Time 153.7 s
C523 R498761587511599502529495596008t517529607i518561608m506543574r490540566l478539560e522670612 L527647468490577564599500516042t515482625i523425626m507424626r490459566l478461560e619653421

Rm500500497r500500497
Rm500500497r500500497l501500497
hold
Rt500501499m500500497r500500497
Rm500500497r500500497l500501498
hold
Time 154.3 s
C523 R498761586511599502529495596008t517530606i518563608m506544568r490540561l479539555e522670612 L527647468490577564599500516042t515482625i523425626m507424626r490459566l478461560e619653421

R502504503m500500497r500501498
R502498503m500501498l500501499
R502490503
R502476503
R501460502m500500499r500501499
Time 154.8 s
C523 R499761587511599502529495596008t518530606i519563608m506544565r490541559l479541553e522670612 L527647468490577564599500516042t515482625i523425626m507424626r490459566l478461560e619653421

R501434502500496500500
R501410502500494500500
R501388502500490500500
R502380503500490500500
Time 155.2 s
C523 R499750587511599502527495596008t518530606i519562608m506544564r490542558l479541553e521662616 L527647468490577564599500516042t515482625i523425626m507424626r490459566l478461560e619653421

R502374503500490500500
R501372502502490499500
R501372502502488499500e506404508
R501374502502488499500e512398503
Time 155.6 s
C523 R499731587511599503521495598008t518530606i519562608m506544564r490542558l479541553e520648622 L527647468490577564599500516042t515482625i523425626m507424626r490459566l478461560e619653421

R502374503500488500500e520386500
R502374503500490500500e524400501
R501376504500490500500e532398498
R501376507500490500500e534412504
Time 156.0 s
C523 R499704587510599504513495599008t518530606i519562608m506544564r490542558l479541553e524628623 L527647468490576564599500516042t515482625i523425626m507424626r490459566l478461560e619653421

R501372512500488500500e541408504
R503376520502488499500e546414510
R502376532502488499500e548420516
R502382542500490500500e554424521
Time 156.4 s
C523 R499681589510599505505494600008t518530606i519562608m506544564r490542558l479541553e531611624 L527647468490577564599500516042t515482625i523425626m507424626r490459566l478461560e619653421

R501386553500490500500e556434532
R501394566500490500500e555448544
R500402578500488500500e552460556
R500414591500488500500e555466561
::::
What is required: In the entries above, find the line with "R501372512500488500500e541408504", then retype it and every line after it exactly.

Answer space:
R501372512500488500500e541408504
R503376520502488499500e546414510
R502376532502488499500e548420516
R502382542500490500500e554424521
Time 156.4 s
C523 R499681589510599505505494600008t518530606i519562608m506544564r490542558l479541553e531611624 L527647468490577564599500516042t515482625i523425626m507424626r490459566l478461560e619653421

R501386553500490500500e556434532
R501394566500490500500e555448544
R500402578500488500500e552460556
R500414591500488500500e555466561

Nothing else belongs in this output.